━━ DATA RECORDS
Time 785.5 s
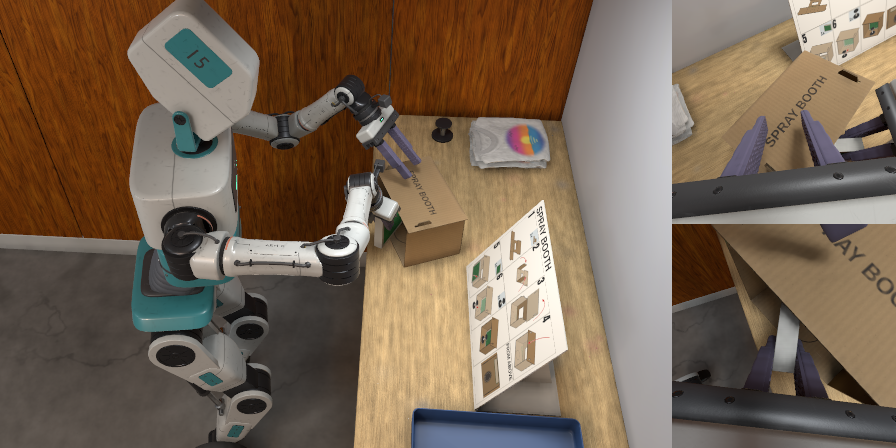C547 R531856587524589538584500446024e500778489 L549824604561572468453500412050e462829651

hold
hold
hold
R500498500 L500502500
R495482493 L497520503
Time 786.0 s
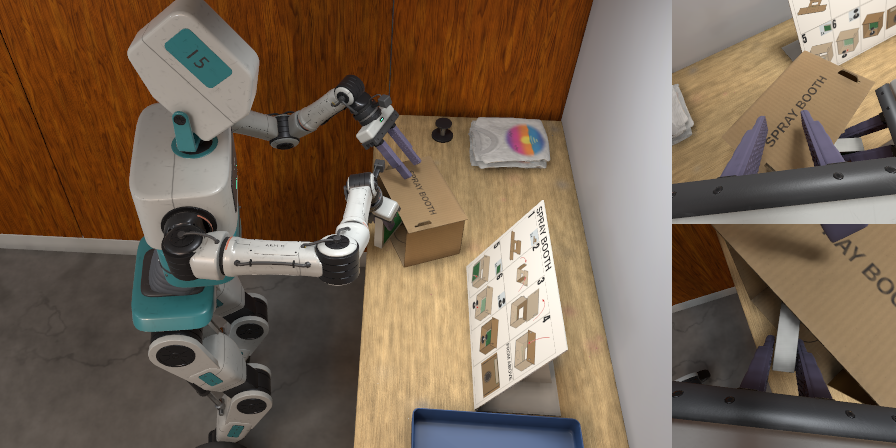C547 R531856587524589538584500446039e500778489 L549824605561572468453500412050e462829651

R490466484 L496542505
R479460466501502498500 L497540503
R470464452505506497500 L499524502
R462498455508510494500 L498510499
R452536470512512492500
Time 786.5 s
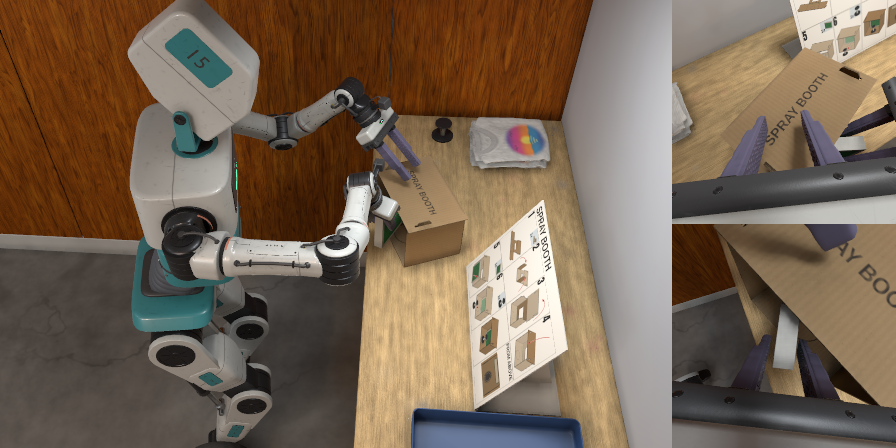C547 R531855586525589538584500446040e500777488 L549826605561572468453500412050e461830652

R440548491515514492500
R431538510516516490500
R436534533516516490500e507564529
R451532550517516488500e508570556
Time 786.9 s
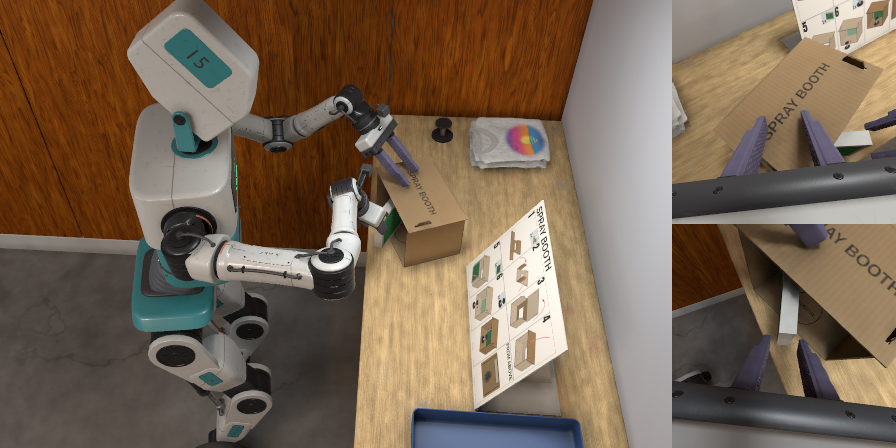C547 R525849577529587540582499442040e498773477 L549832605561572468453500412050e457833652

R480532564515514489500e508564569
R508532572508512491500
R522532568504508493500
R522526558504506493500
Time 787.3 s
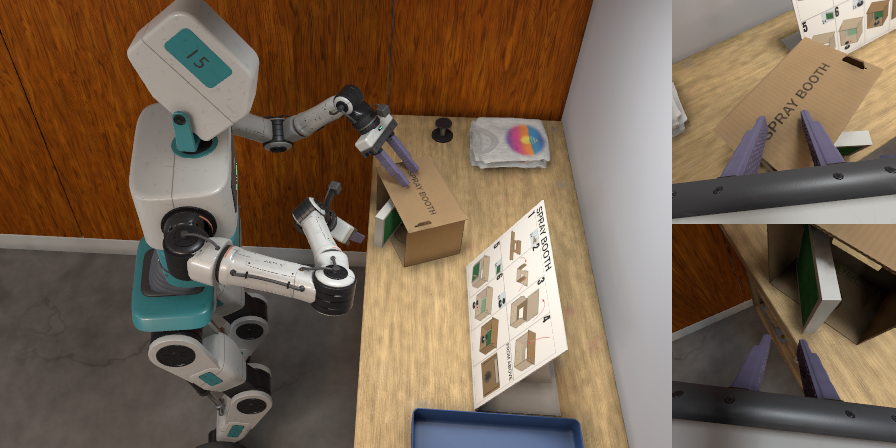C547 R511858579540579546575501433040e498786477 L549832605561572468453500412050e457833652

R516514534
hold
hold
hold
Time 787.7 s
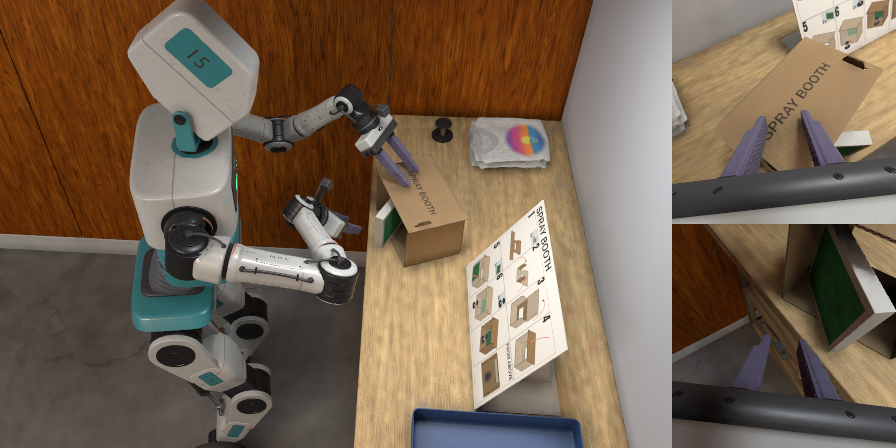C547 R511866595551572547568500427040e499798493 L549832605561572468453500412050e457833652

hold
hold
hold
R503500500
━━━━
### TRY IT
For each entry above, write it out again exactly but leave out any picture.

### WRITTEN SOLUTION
Time 785.5 s
C547 R531856587524589538584500446024e500778489 L549824604561572468453500412050e462829651

hold
hold
hold
R500498500 L500502500
R495482493 L497520503
Time 786.0 s
C547 R531856587524589538584500446039e500778489 L549824605561572468453500412050e462829651

R490466484 L496542505
R479460466501502498500 L497540503
R470464452505506497500 L499524502
R462498455508510494500 L498510499
R452536470512512492500
Time 786.5 s
C547 R531855586525589538584500446040e500777488 L549826605561572468453500412050e461830652

R440548491515514492500
R431538510516516490500
R436534533516516490500e507564529
R451532550517516488500e508570556
Time 786.9 s
C547 R525849577529587540582499442040e498773477 L549832605561572468453500412050e457833652

R480532564515514489500e508564569
R508532572508512491500
R522532568504508493500
R522526558504506493500
Time 787.3 s
C547 R511858579540579546575501433040e498786477 L549832605561572468453500412050e457833652

R516514534
hold
hold
hold
Time 787.7 s
C547 R511866595551572547568500427040e499798493 L549832605561572468453500412050e457833652

hold
hold
hold
R503500500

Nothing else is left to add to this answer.